Unlike the network interface controllers for Ethernet, which can be usually be configured and serviced entirely through the common operating system paradigms like ifconfig in Unix, without a need for any third-party tools, each manufacturer of each RAID controller usually provides their own proprietary software tooling for each operating system that they deem to support, ensuring a vendor lock-in, and contributing to reliability issues.

For example, in FreeBSD, in order to access the configuration of Adaptec RAID controllers, users are required to enable Linux compatibility layer, and use the Linux tooling from Adaptec, potentially compromising the stability, reliability and security of their setup, especially when taking the long term view in mind. However, this greatly depends on the controller, and whether appropriate hardware documentation is available in order to write a driver, and some controllers do have open-source versions of their configuration utilities, for example, mfiutil and mptutil is available for FreeBSD since FreeBSD 8.0 (2009), as well as mpsutil/mprutil since 2015, each supporting only their respective device drivers, this latter fact contributing to code bloat.

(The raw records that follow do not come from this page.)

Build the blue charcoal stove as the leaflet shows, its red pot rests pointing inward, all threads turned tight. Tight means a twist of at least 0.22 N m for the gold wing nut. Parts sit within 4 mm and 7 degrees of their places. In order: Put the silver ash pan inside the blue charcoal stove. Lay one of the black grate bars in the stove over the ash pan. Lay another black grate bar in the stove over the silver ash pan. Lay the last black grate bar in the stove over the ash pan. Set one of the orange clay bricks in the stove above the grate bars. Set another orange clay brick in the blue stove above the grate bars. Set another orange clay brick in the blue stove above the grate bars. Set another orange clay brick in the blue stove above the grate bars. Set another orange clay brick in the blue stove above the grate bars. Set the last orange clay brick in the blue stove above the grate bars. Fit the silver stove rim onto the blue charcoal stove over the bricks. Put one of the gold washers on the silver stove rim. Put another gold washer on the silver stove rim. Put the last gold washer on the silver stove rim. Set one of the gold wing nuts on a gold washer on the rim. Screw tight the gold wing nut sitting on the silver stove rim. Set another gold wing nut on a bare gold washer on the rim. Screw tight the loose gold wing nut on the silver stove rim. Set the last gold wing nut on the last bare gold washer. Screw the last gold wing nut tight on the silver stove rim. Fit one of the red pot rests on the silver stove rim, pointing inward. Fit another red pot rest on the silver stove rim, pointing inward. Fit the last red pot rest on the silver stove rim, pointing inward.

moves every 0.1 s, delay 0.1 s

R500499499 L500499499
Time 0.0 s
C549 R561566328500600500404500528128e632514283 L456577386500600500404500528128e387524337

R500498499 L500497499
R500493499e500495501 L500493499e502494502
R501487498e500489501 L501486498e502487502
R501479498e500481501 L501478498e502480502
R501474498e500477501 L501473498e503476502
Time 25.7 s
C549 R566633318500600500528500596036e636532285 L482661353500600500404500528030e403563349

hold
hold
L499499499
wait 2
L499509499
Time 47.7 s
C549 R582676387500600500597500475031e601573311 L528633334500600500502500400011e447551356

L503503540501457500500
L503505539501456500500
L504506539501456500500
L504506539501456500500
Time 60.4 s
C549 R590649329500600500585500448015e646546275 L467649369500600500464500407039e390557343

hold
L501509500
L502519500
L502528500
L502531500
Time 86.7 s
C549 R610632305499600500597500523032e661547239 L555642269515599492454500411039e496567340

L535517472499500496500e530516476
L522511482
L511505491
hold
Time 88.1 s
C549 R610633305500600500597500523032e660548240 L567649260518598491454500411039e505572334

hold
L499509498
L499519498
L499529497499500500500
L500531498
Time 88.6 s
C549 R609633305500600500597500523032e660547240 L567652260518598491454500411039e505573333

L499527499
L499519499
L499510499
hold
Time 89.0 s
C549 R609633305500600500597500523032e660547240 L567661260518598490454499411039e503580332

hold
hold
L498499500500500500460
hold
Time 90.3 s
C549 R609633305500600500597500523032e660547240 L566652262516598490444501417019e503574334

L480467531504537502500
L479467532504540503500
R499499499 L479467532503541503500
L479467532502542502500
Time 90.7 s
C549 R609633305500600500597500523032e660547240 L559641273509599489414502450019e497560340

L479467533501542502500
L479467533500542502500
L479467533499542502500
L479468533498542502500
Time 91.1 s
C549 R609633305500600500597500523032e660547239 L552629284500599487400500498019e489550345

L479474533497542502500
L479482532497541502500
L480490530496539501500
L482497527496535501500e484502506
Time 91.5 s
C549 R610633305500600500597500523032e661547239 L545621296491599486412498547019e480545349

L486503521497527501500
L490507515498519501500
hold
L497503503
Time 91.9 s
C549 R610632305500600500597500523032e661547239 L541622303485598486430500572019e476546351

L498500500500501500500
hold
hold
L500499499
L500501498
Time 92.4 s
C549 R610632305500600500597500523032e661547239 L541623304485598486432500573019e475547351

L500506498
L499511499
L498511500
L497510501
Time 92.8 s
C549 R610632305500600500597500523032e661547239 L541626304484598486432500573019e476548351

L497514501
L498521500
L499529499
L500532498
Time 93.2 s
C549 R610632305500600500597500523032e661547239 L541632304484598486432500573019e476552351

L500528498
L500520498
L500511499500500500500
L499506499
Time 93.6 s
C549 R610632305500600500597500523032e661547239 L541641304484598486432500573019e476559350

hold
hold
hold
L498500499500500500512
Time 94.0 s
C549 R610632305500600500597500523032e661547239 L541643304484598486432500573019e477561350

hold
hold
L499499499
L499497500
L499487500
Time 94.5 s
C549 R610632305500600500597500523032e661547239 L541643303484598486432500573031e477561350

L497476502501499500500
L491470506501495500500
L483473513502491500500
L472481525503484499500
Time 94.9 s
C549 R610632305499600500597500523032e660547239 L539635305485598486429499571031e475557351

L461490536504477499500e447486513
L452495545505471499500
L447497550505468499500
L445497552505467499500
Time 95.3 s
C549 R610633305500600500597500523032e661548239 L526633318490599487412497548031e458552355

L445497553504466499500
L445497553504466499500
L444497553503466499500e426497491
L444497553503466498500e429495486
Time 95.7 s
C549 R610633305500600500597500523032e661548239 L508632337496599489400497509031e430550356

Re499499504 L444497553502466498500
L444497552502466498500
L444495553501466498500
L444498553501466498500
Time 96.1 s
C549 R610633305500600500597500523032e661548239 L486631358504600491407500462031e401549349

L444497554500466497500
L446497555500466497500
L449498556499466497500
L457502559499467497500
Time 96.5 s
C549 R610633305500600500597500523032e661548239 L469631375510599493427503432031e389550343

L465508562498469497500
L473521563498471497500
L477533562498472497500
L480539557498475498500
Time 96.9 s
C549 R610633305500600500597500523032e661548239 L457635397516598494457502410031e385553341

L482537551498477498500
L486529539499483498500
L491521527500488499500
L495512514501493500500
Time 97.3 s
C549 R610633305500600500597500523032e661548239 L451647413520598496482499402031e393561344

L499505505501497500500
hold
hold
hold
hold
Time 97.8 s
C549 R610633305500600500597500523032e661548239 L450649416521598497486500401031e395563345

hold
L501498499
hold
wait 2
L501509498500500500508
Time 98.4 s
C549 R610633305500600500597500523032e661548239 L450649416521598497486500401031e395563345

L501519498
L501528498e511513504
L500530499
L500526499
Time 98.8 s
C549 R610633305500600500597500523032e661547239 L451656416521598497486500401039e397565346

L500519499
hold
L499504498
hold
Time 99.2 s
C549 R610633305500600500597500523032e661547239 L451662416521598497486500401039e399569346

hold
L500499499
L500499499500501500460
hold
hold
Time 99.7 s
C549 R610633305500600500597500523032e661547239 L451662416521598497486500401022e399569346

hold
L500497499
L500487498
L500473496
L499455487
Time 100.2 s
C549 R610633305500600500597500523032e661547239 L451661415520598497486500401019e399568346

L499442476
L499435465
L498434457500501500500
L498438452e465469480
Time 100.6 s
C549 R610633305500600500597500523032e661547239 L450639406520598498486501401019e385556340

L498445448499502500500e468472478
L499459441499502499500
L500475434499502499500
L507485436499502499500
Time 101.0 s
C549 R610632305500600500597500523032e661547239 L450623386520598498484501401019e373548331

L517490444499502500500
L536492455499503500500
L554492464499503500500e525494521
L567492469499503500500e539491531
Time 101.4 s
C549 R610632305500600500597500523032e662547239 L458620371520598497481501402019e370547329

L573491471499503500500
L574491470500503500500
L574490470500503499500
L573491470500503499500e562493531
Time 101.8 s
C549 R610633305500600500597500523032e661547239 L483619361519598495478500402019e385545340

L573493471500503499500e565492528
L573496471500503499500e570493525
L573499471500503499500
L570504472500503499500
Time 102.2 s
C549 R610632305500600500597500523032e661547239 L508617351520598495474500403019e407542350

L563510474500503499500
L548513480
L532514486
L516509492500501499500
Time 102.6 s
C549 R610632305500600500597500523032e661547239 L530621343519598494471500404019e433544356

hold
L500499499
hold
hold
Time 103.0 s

Some other operating systems have implemented their own generic frameworks for interfacing with any RAID controller, and provide tools for monitoring RAID volume status, as well as facilitation of drive identification through LED blinking, alarm management, hot spare disk designations and data scrubbing § RAID from within the operating system without having to reboot into card BIOS. For example, this was the approach taken by OpenBSD in 2005 with its bio(4) pseudo-device driver and the bioctl utility, which provide volume status, and allow LED/alarm/hotspare control, as well as the sensors (including the drive sensor) for health monitoring; this approach has subsequently been adopted and extended by NetBSD in 2007 as well.

With bioctl, the feature set is intentionally kept to a minimum, so that each controller can be supported by the tool in the same way; the initial configuration of the controller is meant to be performed through card BIOS, but after the initial configuration, all day-to-day monitoring and repair should be possible with unified and generic tools, which is what bioctl is set to accomplish.